Yes, we consider ourselves an “open core” company. Timely and differential, the core compute engine, are fully open source projects, but the Materialize layer atop is licensed under the “Business Source License” (BSL).
We think the BSL strikes a good balance between giving back to the community—four years after every release, the code is automatically relicensed under Apache 2—and ensuring we can build a viable business. And you’re free to use Materialize for any purpose in a non-distributed (i.e., single node) deployment without paying for an enterprise license.
In my opinion dataflow is the only true representation of computations. Unlike normal code, it represents dependencies and parallel computation perfectly. Because of this, it is also a great basis for a hardware implementation.

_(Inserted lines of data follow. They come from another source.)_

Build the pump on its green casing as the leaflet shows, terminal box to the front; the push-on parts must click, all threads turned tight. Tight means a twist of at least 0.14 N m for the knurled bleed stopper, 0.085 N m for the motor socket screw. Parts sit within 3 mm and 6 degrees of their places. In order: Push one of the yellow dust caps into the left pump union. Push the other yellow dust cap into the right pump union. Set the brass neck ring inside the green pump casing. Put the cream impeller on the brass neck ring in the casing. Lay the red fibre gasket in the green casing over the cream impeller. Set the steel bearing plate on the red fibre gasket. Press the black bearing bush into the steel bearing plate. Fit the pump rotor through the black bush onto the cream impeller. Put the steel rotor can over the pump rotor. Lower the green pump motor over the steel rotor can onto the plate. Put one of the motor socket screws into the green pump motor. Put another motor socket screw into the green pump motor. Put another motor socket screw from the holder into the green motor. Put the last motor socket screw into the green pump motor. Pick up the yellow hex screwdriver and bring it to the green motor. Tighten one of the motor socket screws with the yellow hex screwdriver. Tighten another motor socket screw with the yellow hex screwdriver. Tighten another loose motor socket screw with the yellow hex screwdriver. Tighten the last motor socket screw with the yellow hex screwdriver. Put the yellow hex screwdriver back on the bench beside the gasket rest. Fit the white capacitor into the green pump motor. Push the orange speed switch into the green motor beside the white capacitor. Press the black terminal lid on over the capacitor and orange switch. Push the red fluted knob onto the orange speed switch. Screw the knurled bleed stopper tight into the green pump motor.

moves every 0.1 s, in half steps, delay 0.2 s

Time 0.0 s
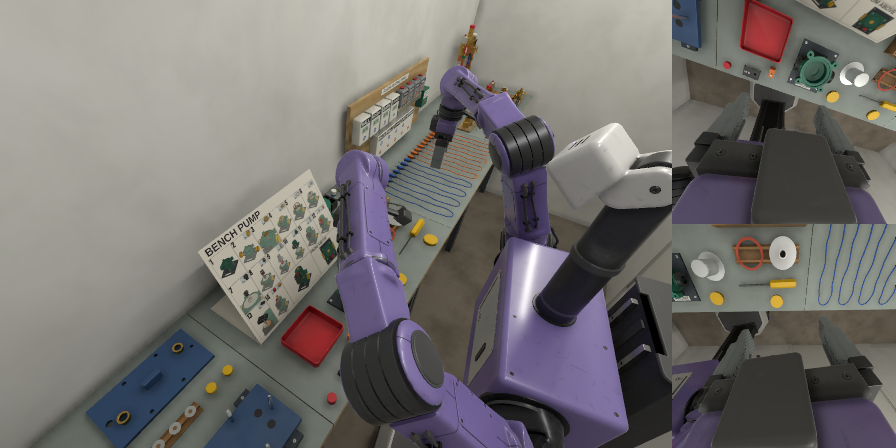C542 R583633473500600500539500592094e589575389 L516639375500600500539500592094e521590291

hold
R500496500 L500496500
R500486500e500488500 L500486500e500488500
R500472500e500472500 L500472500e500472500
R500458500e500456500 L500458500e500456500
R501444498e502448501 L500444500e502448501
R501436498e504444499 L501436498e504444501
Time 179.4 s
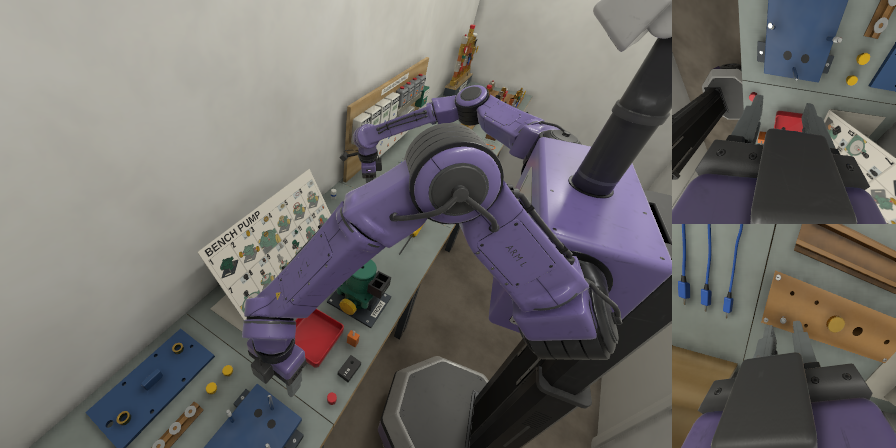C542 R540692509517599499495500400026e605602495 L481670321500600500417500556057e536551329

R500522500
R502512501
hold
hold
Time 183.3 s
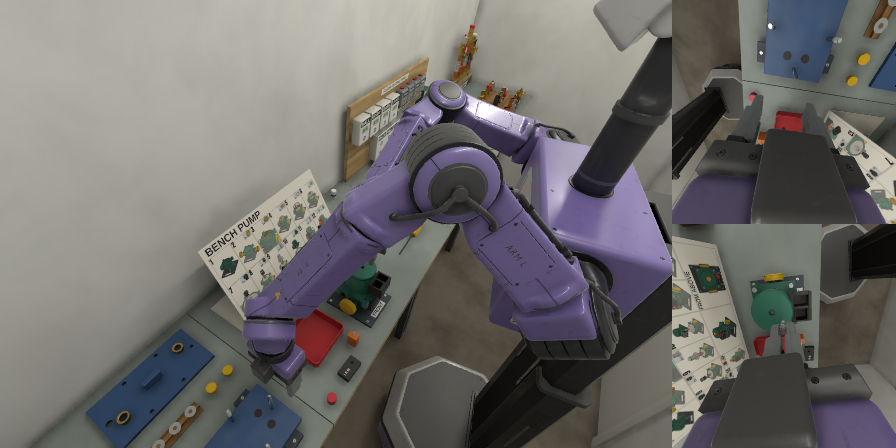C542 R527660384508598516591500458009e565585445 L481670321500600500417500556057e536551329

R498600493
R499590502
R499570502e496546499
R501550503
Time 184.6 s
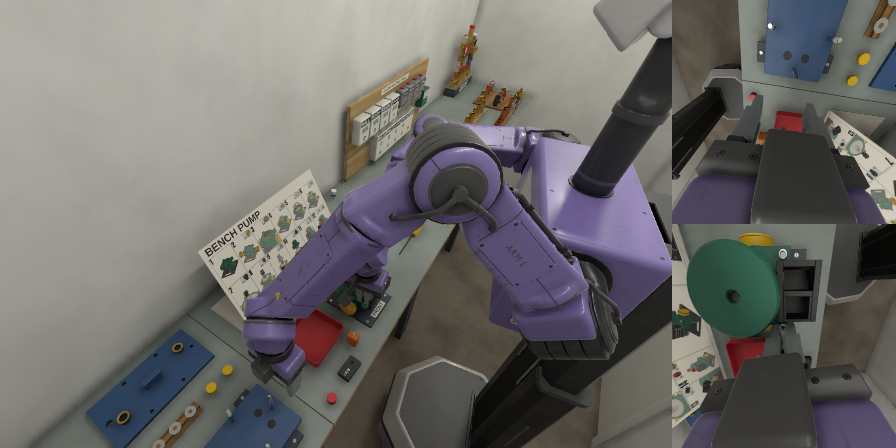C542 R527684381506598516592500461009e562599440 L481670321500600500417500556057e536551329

Although in conventional languages with control flow, we're more used to how they're done, both branching and looping can be done straightforwardly in dataflow without introducing any non-dataflow constructs - just graphs with vertices connected by edges.
BTW, in case anyone's wondering why there have been no recent updates to the pages on my visual dataflow language, it's because the many improvements I've been making, particularly big changes to the type system, have required a lot more work than I expected. I haven't abandoned work on it, but it will still be some time before it's ready for release.
Those show that it's possible, not necessarily that it's a good interface to make those parts of programs. Houdini's shader language has had branching done in a data flow graph for a long time. Touch designer has a kind of looping construct too. You might want to take a look at these domain specific interfaces if you are doing your own graph, they are well done.
Fundamentally though, the density of text expressions exceeds a data flow graph by a huge margin. If what is being done isn't fundamentally a directed acyclic graph, visualizing it with a graph becomes more difficult to absorb than the expressions as text.
I looked at the data flow paradigm a couple of years ago. Back then I thought that the difference to just a "ordinary" functions is not that big, and for performance (which is important for my data work), you do not want to deviate from the traditional way too much.
Anyone felt the same or can provide a real-world problem, where data flow is actually working better that other solutions?
It’s like a cache, except it keeps itself in sync with the database automatically and generates “materialised views” using data-flows based on the queries that get asked of it and will automatically generate new ones if someone makes a query it doesn’t already have a data flow for. Parts of data flows can also be shared across views.
The paper linked in the github goes into detail about the performance gains, but it easily outperforms straight database calls and caching setups.
If your functions are transforming chunks of data into other formats/types, you are already doing what data flow graphs are doing. Generalizing can give much more structured concurrency.
Watching this explanation I’m slightly curious whether things like materialize and noria are a bit limited in that this could be a paradigm for an actual functional reactive programming language rather than specifically a “data” thing. It appears to have the structure of nested contexts (loops, scopes, etc) advocated by structured programming (ie “goto considered harmful”). It can reliably calculate an answer at each point in time for each state of input, concurrently and with parallelism. Even if there are multiple inputs with their own notion of time (not covered in the video). That’s, like, the holy grail of PLT these days, isn’t it? Or am I missing something?